Une grande expérience du travail avec des bénévoles

Sue a accumulé une grande expérience de travail auprès des bénévoles. Aussitôt son diplôme en travail social en poche, elle a obtenu le poste de directrice adjointe des services d’hébergement à Shepherds of Good Hope (Bergers de l’Espoir), un organisme de bienfaisance bien connu à Ottawa. Par la suite, on lui a demandé de se charger des services aux bénévoles et de diriger une importante équipe de 450 bénévoles et de quelque 200 groupes de bénévoles issus d’entreprises et de la communauté.

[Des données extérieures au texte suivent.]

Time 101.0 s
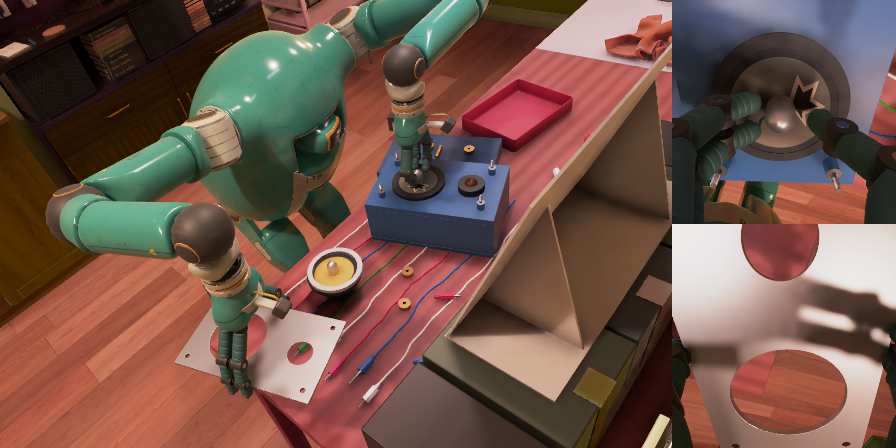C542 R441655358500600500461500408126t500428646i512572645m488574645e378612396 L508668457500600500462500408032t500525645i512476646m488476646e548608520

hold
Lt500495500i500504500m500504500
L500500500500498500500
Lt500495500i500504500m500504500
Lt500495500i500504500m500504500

Quelle était sa source de motivation? L’énergie débordante des bénévoles et leur désir de rendre notre monde meilleur. « C’est incroyable de voir l’impact que les bénévoles ont sur la société. Ils sont tellement enthousiastes », explique-t-elle avant d’enchaîner, sur un ton mi-blagueur : « Quel genre de personne donne d’emblée son propre temps pour le bien commun? »

Assurément, notre nouvelle gestionnaire des bénévoles ne tombera pas sur une panne d’énergie à l’ICA alors que les bénévoles y investissent d’innombrables heures, année après année, pour mieux servir la profession et le public. Au sujet de son nouvel environnement de travail, elle ajoute : « Les actuaires jouent un rôle essentiel dans la stabilité financière canadienne et c’est une mission que je peux appuyer avec conviction. »

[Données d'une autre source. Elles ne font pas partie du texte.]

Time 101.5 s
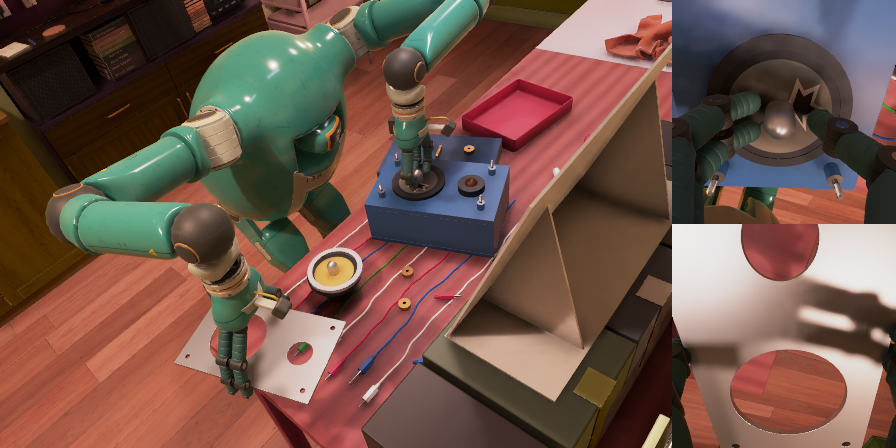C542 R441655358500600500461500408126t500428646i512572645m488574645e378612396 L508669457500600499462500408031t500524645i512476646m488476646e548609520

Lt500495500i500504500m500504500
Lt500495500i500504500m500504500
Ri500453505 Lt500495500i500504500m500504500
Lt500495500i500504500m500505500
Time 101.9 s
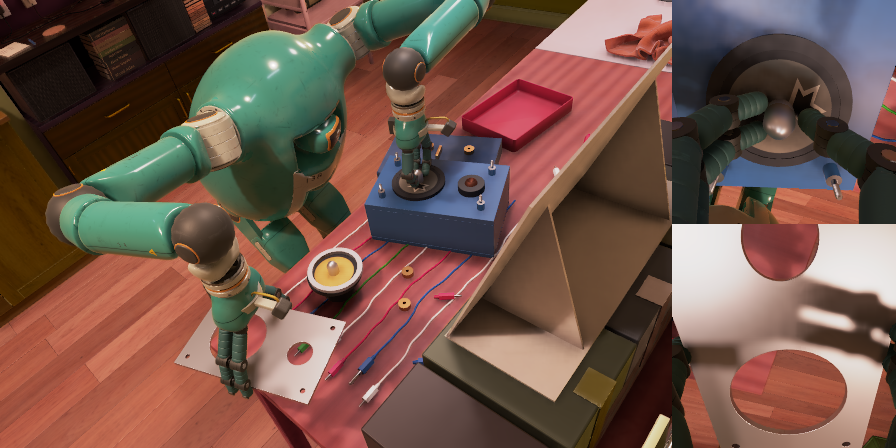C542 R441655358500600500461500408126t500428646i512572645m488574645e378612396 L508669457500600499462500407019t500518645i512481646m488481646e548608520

Établir un dialogue avec nos membres

Au cours du dernier mois, Sue en a profité pour observer de façon objective et écouter les commentaires des bénévoles. « Nous avons une nouvelle occasion de rassembler les éléments de notre programme et de continuer à bâtir sur une fondation solide », dit-elle. Elle veut également s’efforcer de lever les obstacles pour faciliter le bénévolat. « Il faut faciliter autant que possible le bénévolat pour que les bénévoles puissent consacrer leur temps à offrir leurs compétences uniques. » Sue a déjà communiqué avec des membres et se consacre à tisser de bonnes relations avec eux.  

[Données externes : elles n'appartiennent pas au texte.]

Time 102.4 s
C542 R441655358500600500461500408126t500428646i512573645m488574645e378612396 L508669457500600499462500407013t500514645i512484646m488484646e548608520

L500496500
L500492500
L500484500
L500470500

Ainsi, que vous soyez à la tête d’une commission ou que vous songiez à faire du bénévolat, n’hésitez pas à communiquer avec Sue – si elle ne l’a pas encore déjà fait!

 

Le siège social de l’ICA sera fermé du 24 décembre au 1er janvier et ouvrira à nouveau le 2 janvier 2019. Nous souhaitons à tous nos membres de joyeuses fêtes.